The simplest reconstruction algorithm consists in calculating the inverse Fourier coefficients associated to the minimum hexagon embedding the MIRAS visibility star by direct application of the Fourier series formulas. However, this approach is very sensitive to the presence of high amplitude, small spatial extent sources in the original scene, that will spread side lobes that may eventually corrupt all the retrieved scene. Even if the coefficients for the full embedding hexagon were known and even if the version of Fourier series adapted to hexagonal grids to avoid introducing spurious zeros at high frequencies were applied, any delta-like high-amplitude signal in the original scene will significantly corrupt the scene retrieved with this algorithm. This makes RFI sources, land-sea transitions and even the presence of Sun very disturbing, as they may generate so large side-lobes that scenes get irredeemably corrupted over large areas.

An alternative reconstruction algorithm, able to eliminate side-lobes associated to delta-like sources, can be proposed by accepting some degree of representativity error in the retrieved signal.

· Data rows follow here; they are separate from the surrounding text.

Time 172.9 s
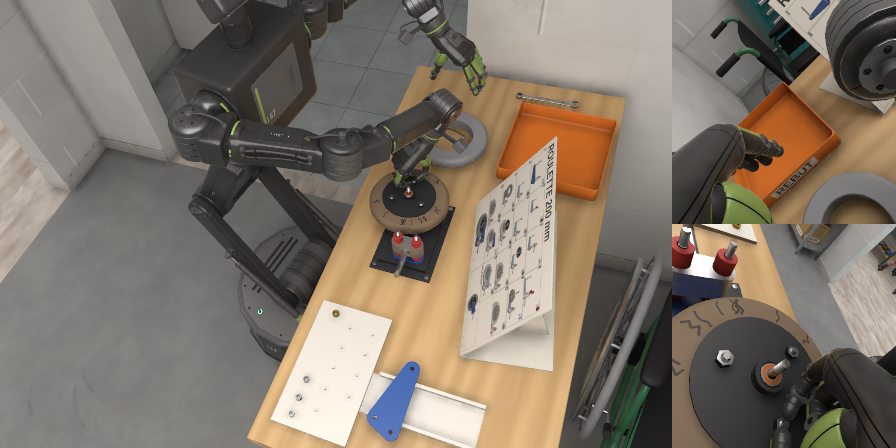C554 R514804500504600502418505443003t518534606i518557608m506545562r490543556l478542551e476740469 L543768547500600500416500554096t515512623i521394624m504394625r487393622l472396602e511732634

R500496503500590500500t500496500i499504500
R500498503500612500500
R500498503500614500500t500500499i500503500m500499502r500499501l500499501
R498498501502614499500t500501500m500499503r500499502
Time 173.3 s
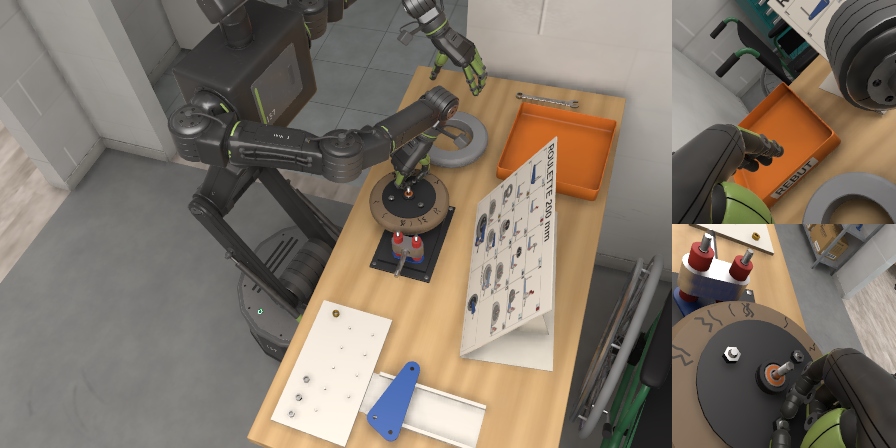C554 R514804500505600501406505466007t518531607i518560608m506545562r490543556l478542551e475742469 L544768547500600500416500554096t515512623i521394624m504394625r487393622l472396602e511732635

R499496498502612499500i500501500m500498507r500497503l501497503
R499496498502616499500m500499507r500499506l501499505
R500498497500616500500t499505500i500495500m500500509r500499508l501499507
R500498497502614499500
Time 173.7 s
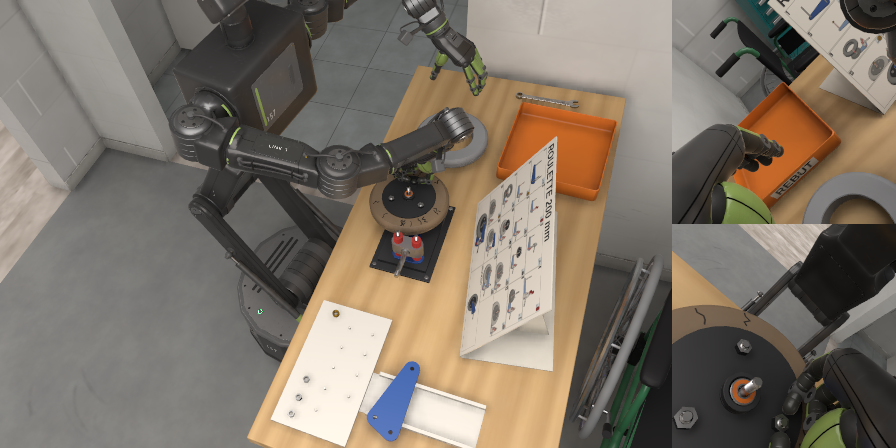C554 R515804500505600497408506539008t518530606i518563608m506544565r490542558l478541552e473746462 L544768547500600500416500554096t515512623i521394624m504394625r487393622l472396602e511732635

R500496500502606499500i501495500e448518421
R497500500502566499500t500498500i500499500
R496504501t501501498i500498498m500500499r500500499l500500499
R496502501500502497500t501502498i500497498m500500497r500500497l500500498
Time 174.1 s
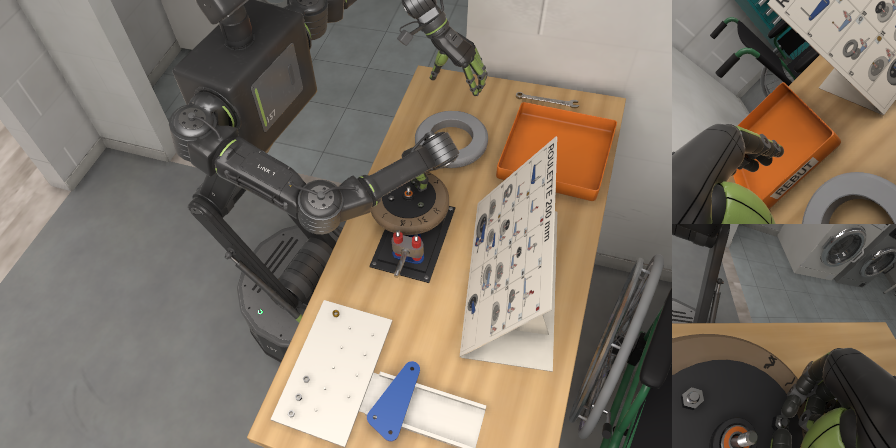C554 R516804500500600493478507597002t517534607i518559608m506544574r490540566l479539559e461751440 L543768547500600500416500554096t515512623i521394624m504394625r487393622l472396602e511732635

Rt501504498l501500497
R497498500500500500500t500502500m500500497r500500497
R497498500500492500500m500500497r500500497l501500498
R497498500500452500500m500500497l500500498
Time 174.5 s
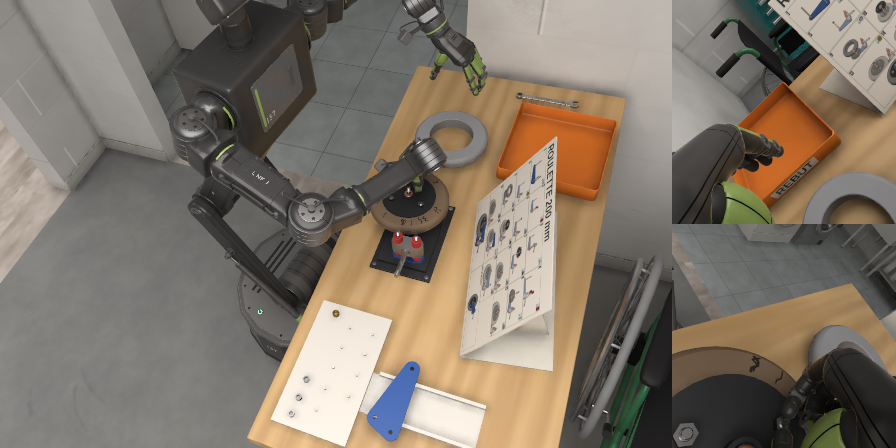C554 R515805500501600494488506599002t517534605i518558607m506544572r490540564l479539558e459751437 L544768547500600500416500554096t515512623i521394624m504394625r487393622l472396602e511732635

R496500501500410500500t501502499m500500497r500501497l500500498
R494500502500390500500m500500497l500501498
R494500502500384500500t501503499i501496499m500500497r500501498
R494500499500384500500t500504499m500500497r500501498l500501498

This new algorithm is based on the observation that when the visibility star is embedded in hexagons of larger scales and the inverse Fourier coefficients are calculated, the nodal points - the zeros of the sinus function associated to side-lobes- remain invariant under changes in scale. We call the grid formed by the nodal points the nodal grid. As scale is increased nodal points are representative of pixels with smaller footprint, so they become less and less representative of the associated geographical area; but if the geophysical signal to retrieve has a slow-enough spatial pattern of variation the retrieved value is still very representative of the actual geophysical average on the coarser grid. Nodal grids sampling hexagons of large enough scales lead to a maximum reduction of side-lobes on synthetic images.

Direct application of uniform nodal grids on SMOS visibilites corrupted by high levels of RFI-induced noise leads to highly attenuated side-lobes, too. However, due to imperfections in the antenna distribution the spatial pattern of nodal points associated to MIRAS is not completely uniform. Even worse, changes in local phase between consecutive calibrations make the nodal grid not constant with time. The implementation of a fast, adaptive algorithm capable to retrieve a non-uniform nodal grid is hence in order. Non-uniform adaptive nodal grids lead to the highest reduction of side-lobes while preserving a good enough representativity of the retrieved geophysical signal.

Our results show a promising way to diminish the impact of side-lobes on SMOS images, but they are just a starting point. Future work include the design of appropriate metrics for evaluating the final quality of a given adaptive algorithm, to use those metrics to optimize the algorithm and to include the effect of new fusion schemes to enhance even further the retrieved brightness temperatures.